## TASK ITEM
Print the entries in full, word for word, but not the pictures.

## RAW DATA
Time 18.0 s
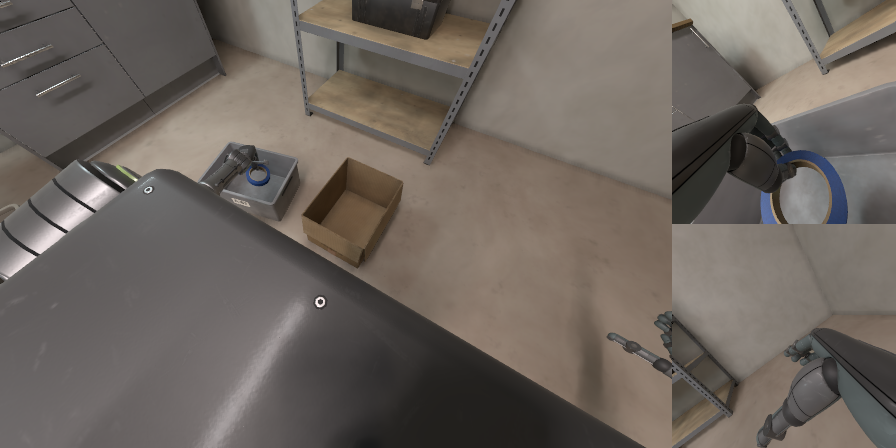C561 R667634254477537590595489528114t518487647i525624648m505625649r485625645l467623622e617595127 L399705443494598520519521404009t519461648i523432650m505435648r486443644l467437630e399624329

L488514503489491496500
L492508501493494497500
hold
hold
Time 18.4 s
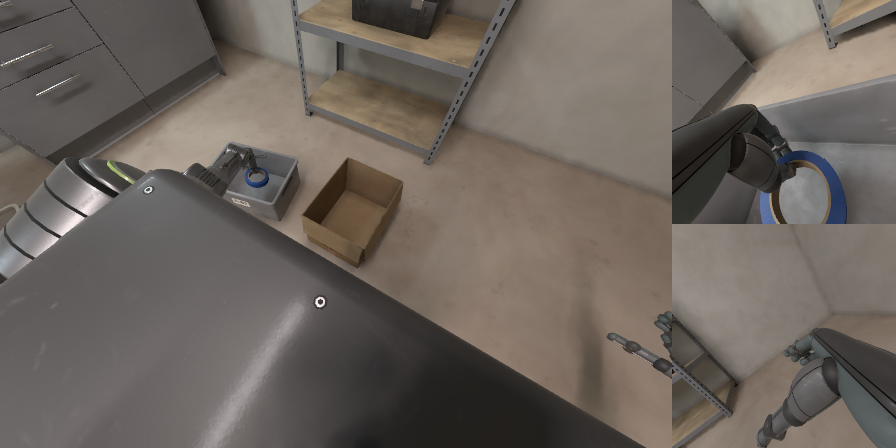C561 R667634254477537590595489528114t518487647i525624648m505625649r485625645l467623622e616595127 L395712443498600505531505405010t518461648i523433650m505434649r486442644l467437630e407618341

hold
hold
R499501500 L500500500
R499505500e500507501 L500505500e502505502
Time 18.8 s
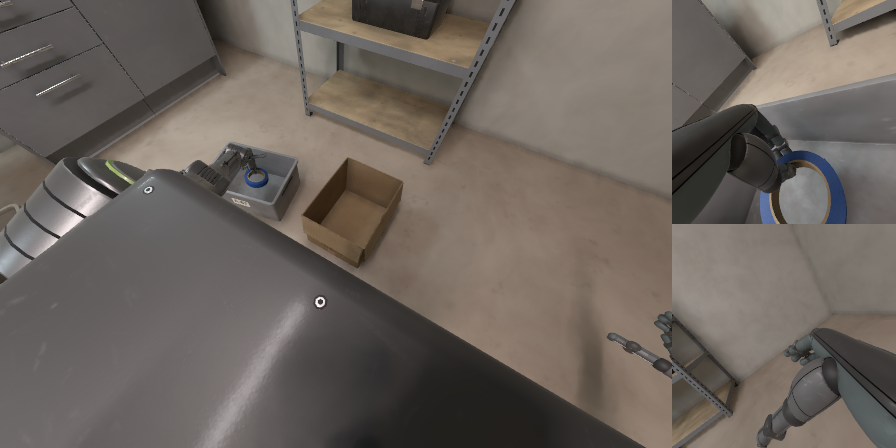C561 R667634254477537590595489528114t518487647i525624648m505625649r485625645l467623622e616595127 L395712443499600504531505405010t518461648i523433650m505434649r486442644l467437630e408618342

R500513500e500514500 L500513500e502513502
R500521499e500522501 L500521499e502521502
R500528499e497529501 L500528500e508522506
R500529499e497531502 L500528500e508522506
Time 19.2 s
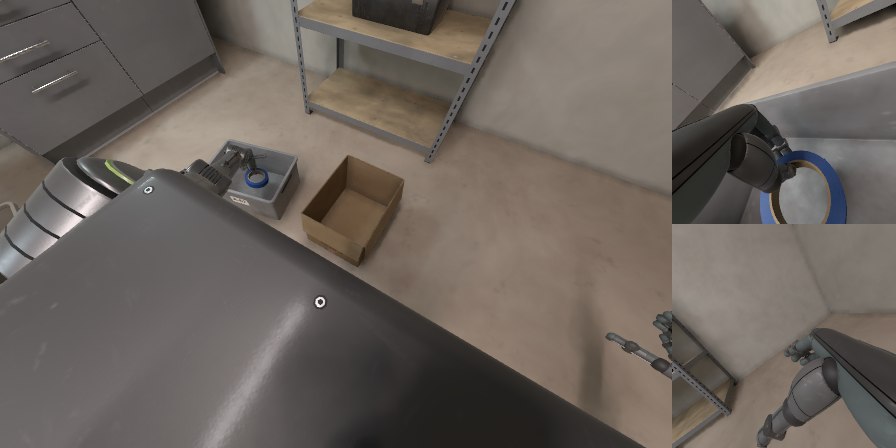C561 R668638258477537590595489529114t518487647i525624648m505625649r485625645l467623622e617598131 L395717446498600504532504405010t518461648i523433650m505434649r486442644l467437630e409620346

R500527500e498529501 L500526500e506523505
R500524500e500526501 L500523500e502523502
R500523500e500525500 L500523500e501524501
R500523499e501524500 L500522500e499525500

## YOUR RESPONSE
Time 18.0 s
C561 R667634254477537590595489528114t518487647i525624648m505625649r485625645l467623622e617595127 L399705443494598520519521404009t519461648i523432650m505435648r486443644l467437630e399624329

L488514503489491496500
L492508501493494497500
hold
hold
Time 18.4 s
C561 R667634254477537590595489528114t518487647i525624648m505625649r485625645l467623622e616595127 L395712443498600505531505405010t518461648i523433650m505434649r486442644l467437630e407618341

hold
hold
R499501500 L500500500
R499505500e500507501 L500505500e502505502
Time 18.8 s
C561 R667634254477537590595489528114t518487647i525624648m505625649r485625645l467623622e616595127 L395712443499600504531505405010t518461648i523433650m505434649r486442644l467437630e408618342

R500513500e500514500 L500513500e502513502
R500521499e500522501 L500521499e502521502
R500528499e497529501 L500528500e508522506
R500529499e497531502 L500528500e508522506
Time 19.2 s
C561 R668638258477537590595489529114t518487647i525624648m505625649r485625645l467623622e617598131 L395717446498600504532504405010t518461648i523433650m505434649r486442644l467437630e409620346

R500527500e498529501 L500526500e506523505
R500524500e500526501 L500523500e502523502
R500523500e500525500 L500523500e501524501
R500523499e501524500 L500522500e499525500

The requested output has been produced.